The net position of the trustee of the Trust A in relation to the shares held in Company A is calculated by adding the Trust A's 'long position' in the shares and 'short positions' in the shares (former subsection 160APHJ(5) of the ITAA 1936). A long position includes shares in relation to themselves with a delta of +1. At the time the trustee of the Trust A acquires the shares in Company A their net position is 1 (former subsection 160APHJ(4) of the ITAA 1936).

Family Trusts (beneficiaries of the Trust A)

With respect to the beneficiaries of the Trust A (the Family Trusts), it is necessary to determine the nature of their interest in the shares in Company A. In the present circumstance, former section 160APHL would allocate a position to the beneficiaries of the Trust A in respect to their interest in the shares to the extent that the beneficiaries have a vested and indefeasible interest in the Company A shares.

An examination of the Trust Deed would indicate that such an interest does not exist. However, in the circumstances the Commissioner would exercise the discretion available to him in former subsection 160APHL(14) of the ITAA 1936 to determine the interest to be taken to be vested and indefeasible. As such, the beneficiaries (the Family Trusts) would be capable of being qualified persons if they hold their interest for the primary qualification period, as assumed.

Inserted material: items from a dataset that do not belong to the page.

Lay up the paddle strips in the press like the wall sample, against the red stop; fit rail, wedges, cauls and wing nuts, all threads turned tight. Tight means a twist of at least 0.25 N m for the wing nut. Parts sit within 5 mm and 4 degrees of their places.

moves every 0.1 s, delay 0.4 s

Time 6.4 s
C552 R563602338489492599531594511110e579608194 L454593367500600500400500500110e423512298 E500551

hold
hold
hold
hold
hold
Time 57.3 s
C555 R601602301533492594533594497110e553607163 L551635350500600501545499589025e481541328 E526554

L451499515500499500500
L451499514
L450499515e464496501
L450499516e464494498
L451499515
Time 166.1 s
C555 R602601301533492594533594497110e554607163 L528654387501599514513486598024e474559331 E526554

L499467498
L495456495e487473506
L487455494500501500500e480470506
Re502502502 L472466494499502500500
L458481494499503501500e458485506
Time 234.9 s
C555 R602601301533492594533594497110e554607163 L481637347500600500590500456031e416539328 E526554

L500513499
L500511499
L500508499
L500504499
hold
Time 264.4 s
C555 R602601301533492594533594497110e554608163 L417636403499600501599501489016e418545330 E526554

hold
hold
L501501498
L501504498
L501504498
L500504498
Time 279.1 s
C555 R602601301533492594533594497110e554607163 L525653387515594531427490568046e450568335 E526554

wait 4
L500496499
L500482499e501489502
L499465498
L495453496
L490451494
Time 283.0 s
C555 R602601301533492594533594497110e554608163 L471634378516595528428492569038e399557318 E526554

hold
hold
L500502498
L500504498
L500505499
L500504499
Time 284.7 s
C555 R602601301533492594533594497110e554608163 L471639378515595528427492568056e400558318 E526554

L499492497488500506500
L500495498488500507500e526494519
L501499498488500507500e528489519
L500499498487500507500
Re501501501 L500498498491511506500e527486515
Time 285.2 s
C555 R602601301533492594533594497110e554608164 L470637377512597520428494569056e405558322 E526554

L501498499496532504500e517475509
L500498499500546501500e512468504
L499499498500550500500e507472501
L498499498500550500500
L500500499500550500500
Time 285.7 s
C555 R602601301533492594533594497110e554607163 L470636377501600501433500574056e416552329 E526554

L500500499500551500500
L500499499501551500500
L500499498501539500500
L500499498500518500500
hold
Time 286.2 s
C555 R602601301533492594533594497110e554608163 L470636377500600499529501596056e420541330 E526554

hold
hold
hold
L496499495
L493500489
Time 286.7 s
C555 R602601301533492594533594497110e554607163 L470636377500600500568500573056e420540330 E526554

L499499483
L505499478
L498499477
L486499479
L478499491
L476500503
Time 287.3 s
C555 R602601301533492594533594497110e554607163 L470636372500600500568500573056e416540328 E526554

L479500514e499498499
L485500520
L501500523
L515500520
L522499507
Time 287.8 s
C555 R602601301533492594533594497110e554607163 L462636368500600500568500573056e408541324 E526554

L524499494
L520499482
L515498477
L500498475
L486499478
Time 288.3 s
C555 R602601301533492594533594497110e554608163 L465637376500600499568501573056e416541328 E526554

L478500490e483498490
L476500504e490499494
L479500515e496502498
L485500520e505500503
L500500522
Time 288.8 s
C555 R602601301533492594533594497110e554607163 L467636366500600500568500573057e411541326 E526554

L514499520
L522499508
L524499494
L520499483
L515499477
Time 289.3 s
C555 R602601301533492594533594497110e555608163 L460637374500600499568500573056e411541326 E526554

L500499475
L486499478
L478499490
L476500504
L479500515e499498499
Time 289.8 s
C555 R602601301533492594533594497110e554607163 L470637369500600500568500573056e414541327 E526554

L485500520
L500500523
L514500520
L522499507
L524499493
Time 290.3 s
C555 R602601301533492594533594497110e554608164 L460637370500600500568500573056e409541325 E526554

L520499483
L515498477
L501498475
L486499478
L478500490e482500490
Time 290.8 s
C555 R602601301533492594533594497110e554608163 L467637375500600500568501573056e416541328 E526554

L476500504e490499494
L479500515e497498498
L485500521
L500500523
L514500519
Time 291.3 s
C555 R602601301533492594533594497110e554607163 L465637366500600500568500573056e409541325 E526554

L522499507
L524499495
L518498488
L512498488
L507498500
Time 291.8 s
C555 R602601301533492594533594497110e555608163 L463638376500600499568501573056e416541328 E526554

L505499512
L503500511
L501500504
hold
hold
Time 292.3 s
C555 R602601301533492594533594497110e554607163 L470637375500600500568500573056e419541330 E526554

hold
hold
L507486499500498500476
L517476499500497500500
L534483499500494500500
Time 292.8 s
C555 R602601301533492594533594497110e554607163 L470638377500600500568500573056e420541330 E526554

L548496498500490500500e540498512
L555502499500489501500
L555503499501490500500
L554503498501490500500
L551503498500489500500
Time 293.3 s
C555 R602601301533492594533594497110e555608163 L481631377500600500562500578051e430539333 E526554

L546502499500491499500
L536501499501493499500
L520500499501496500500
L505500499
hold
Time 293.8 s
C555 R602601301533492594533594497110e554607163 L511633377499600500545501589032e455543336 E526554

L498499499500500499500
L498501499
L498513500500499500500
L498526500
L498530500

Beneficiaries of the Family Trusts

As the trustee of each Family Trust is a qualified person, it is necessary to consider whether the beneficiaries of each Family Trust are also a qualified person.

Former subsection 160APHL(7) of the ITAA 1936 provides that at a taxpayer's interest in a share is a long position with a delta of +1 in relation to itself.

Former subsection 160APHL(10) of the ITAA 1936 explains that in certain circumstances the taxpayer will have an additional short position equal to the taxpayer's long position that arose under former subsection 160APHL(7).

However as there are family trust elections in place the additional short position otherwise imposed by subsection 160APHL(10) of the ITAA 1936 will not be deemed. The beneficiaries would be taken to have a position with a delta of +1 with respect to their interest in the Company A shares pursuant to the operation of former section 160APHL of the ITAA 1936. If this position is held at risk for the relevant qualification period, the beneficiaries are also capable of being qualified persons with respect to the franked distribution that flows indirectly to them.

As such, subsection 207-150(1) of the ITAA 1997 would not operate to deny a tax offset entitlement in the circumstances of the distribution described in this ruling.